5 × 10³ sEND cells were seeded on 10 μl of Collagen I and were allowed to migrate for 6 hours. Numbers of transmigrated cells are shown in (a) and micrographs of transmigrated Calcein-labelled cells are in (b). Error bars represent SD. One-way ANOVA with Bonferroni multiple comparisons was used to compare S3ED to relative UT control.

Figure 7. EC proliferation is unaffected by either GST or S3ED.
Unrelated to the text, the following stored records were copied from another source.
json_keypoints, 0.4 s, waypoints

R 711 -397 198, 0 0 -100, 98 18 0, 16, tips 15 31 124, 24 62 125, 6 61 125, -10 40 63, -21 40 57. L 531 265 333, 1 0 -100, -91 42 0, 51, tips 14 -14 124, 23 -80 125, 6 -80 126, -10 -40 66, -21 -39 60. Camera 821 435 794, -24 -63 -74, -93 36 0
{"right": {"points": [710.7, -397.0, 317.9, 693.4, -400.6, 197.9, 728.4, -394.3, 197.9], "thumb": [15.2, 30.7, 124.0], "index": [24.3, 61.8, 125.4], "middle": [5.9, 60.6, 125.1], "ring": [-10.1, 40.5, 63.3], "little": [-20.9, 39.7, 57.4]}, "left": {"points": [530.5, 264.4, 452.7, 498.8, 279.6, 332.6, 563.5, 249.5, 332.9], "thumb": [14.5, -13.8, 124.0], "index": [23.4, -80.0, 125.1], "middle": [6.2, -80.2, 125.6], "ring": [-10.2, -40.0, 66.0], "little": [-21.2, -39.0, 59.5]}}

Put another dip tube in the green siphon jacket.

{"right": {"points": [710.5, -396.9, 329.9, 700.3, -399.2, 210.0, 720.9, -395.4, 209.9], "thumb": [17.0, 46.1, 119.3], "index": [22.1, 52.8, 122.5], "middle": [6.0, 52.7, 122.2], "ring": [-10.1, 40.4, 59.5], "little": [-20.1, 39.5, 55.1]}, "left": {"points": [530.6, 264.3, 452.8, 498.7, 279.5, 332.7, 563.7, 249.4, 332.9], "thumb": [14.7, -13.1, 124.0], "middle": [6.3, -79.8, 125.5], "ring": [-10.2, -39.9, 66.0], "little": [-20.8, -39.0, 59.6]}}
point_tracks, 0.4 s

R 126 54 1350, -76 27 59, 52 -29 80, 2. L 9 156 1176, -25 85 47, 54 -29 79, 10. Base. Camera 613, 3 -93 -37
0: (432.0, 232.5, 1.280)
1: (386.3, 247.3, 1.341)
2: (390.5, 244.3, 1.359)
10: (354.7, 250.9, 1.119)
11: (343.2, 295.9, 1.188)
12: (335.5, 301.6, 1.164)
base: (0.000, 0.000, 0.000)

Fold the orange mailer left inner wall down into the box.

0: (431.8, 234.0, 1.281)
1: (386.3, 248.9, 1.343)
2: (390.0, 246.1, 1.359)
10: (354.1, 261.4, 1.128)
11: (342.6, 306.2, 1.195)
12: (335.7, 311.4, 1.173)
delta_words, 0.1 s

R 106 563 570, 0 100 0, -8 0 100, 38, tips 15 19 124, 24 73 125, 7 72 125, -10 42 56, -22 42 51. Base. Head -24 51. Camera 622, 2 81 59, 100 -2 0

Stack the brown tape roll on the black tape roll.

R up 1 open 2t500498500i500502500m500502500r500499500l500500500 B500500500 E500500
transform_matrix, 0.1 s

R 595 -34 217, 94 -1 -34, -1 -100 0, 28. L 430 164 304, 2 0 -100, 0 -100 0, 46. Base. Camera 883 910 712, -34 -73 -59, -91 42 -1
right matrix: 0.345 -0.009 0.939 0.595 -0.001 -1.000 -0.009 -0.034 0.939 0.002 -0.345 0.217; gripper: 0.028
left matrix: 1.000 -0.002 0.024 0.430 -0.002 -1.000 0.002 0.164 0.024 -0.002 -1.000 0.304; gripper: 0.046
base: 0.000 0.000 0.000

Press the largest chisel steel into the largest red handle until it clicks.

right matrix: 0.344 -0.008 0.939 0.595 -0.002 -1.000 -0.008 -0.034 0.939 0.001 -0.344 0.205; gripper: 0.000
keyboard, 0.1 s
5 x 10³ bEND 3.1 cells were incubated in the presence of 0.5 µM of either GST or S3ED. Error bars represent SD. One-way ANOVA with Bonferroni multiple comparisons was used to compare S3ED to relative UT control showing no statistically significant difference between the two at after 9 and 24 hours.

Discussion

Here we show for the first time that the ectodomain of syndecan-3, like the other syndecan family members, has cell adhesion regulatory properties and acts as an inhibitor of angiogenesis. This strongly suggests that adhesion regulatory domains in syndecan extracellular core domains exist in all four family members and also provides further insight as to how these molecules function. Interestingly, there is very little sequence homology between syndecan ectodomains³², and the adhesion regulatory motifs identified in syndecan-1,-2 and -4 are not present in S3ED. In addition, syndecan-3 is unique amongst the family since its core protein possesses a mucin-rich domain and it is likely that these O-linked sugars will also have a role in its molecular interactions. Although syndecan-3 expression is mostly associated with cells of the nervous system, it has also been found to be associated with cells related to maternal and foetal circulation³³. Vascular defects in the syndecan-3 null mouse have not been reported but the identification of S3ED as a regulator of angiogenesis suggests that this may be a fertile area for future research. This work identifies syndecan-3 as a potential therapeutic target in pathologies where angiogenesis is a feature.